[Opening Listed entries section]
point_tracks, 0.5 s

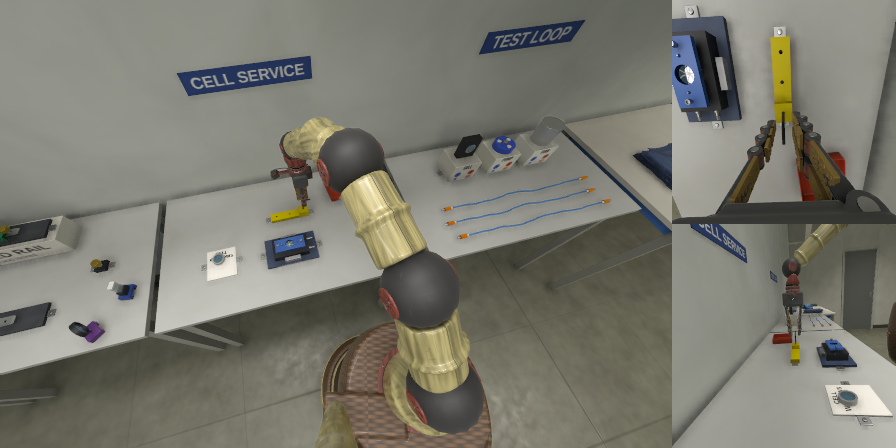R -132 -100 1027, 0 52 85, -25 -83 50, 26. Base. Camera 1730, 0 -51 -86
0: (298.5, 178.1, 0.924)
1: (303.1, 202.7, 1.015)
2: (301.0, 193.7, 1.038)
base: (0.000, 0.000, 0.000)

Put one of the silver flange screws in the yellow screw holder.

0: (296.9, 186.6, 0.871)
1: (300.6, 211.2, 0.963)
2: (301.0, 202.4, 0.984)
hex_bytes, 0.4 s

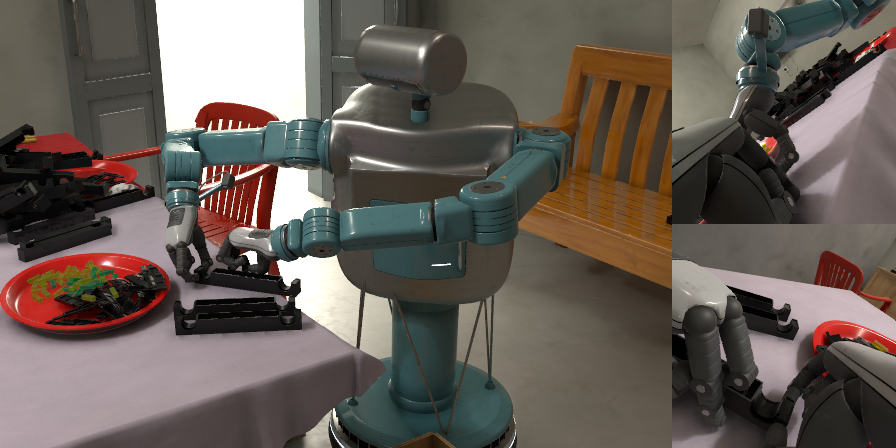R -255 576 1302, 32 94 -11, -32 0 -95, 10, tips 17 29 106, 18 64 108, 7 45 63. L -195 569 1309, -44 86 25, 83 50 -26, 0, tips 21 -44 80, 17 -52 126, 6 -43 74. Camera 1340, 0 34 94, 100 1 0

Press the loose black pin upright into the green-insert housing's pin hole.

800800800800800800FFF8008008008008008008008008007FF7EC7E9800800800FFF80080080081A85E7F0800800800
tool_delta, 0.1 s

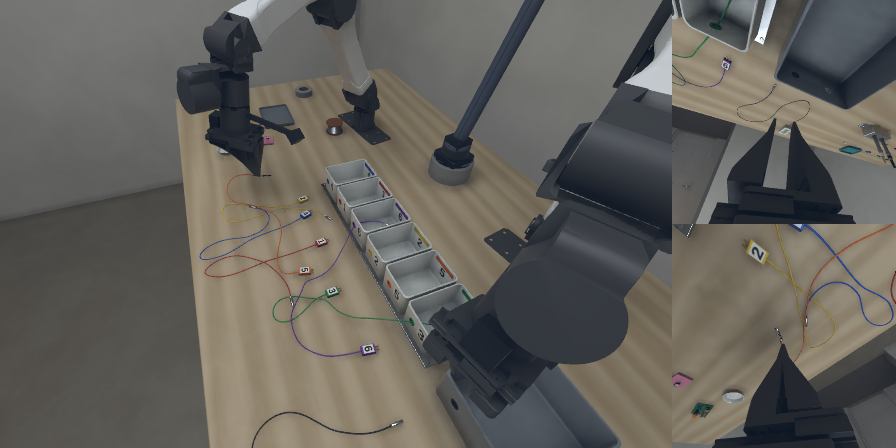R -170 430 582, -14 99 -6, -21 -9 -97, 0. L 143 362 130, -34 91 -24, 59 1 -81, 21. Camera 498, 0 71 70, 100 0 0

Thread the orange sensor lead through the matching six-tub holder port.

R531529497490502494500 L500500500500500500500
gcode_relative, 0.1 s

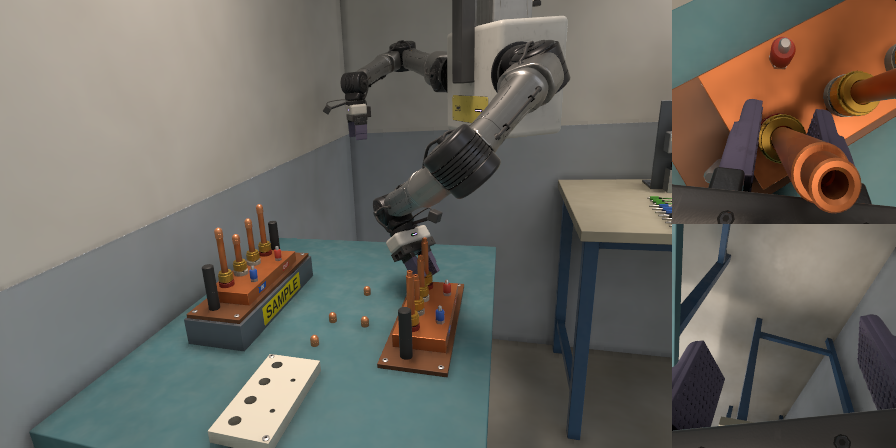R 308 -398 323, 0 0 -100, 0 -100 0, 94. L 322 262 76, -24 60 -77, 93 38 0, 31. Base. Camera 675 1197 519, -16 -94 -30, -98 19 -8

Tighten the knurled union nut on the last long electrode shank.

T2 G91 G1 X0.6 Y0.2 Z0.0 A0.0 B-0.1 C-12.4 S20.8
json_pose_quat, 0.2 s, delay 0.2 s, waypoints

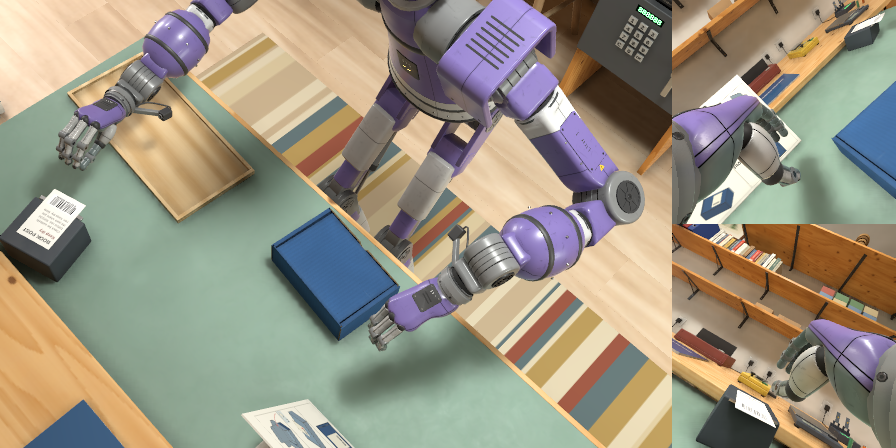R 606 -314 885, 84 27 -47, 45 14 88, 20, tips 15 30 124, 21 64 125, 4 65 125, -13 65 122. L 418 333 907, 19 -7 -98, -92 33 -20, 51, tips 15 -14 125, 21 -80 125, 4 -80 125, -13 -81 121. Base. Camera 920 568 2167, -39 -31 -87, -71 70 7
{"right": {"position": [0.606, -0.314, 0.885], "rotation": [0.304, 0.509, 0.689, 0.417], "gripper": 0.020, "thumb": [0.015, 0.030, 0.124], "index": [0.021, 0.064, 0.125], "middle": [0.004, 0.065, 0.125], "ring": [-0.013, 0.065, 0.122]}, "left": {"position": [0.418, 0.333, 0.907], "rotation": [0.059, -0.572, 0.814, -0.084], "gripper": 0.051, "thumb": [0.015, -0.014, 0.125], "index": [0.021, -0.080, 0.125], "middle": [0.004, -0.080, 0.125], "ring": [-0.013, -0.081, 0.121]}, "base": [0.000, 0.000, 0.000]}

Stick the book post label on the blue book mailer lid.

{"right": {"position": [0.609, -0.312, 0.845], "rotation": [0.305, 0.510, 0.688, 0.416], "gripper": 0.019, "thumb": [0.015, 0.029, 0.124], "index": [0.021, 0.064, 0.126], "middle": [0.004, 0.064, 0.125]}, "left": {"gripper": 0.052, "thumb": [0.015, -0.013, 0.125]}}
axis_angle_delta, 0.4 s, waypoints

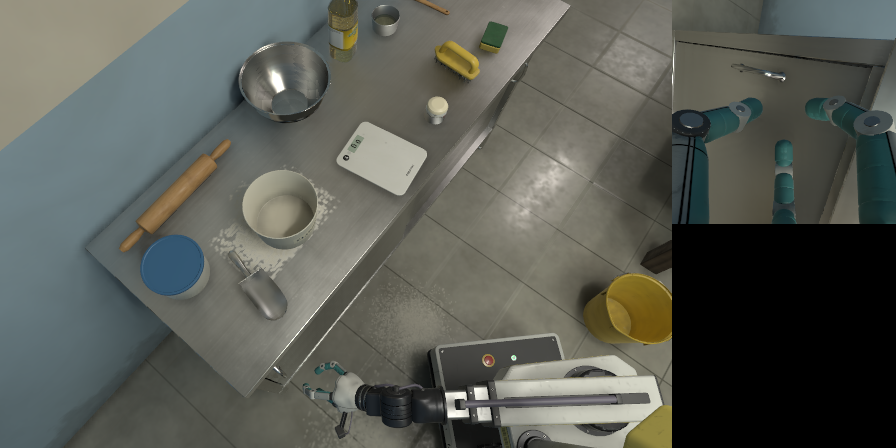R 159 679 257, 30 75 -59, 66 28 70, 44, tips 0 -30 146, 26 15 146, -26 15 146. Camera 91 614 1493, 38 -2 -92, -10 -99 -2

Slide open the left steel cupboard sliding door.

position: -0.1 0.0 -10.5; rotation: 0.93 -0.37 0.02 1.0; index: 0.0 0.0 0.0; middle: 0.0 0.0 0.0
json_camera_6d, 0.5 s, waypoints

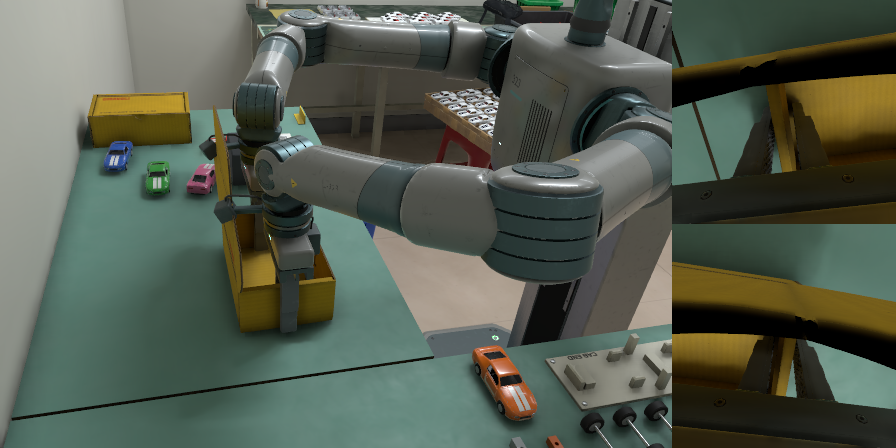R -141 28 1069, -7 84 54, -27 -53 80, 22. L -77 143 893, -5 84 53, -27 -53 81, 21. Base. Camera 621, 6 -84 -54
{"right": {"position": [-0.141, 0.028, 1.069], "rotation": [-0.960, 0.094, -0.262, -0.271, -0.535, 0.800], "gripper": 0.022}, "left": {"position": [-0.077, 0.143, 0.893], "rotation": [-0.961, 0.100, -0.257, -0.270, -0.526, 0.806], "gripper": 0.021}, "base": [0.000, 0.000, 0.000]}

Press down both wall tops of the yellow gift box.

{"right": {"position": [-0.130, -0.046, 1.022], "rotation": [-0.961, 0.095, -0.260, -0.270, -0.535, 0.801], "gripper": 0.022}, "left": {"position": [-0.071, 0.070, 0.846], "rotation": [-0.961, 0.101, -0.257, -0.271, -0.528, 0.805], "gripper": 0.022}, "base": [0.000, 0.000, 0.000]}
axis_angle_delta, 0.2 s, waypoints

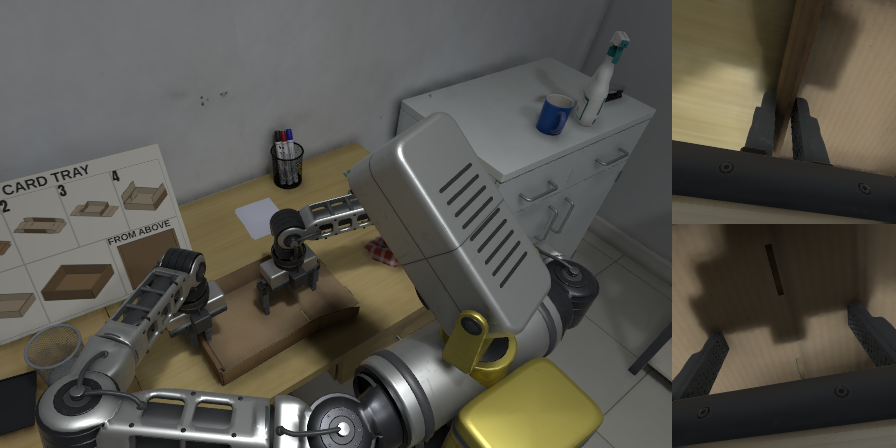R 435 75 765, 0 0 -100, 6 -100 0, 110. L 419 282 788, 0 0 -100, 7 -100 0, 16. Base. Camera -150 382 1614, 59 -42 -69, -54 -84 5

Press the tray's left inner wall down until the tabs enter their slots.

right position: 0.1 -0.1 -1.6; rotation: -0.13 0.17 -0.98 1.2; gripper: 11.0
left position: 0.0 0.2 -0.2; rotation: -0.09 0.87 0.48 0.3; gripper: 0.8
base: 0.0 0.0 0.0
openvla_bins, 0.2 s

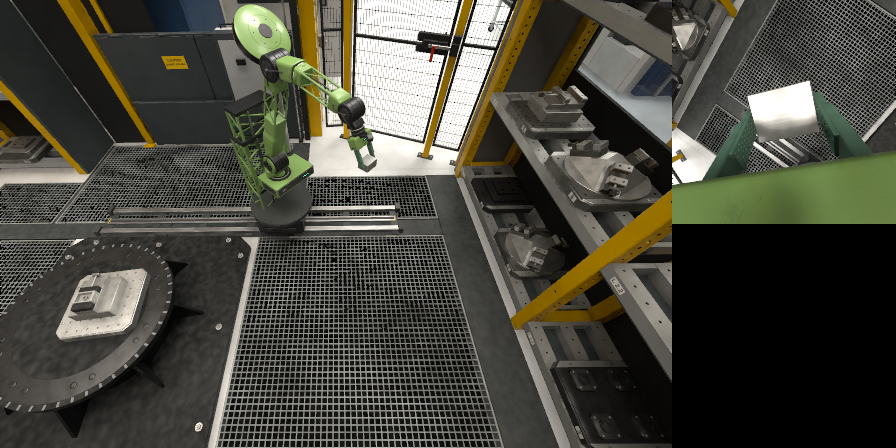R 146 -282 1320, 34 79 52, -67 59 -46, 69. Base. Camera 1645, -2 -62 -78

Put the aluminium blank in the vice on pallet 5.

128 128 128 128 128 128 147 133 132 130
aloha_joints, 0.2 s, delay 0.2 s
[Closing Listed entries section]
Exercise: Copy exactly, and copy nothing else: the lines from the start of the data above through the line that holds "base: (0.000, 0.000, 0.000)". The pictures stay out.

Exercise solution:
point_tracks, 0.5 s

R -132 -100 1027, 0 52 85, -25 -83 50, 26. Base. Camera 1730, 0 -51 -86
0: (298.5, 178.1, 0.924)
1: (303.1, 202.7, 1.015)
2: (301.0, 193.7, 1.038)
base: (0.000, 0.000, 0.000)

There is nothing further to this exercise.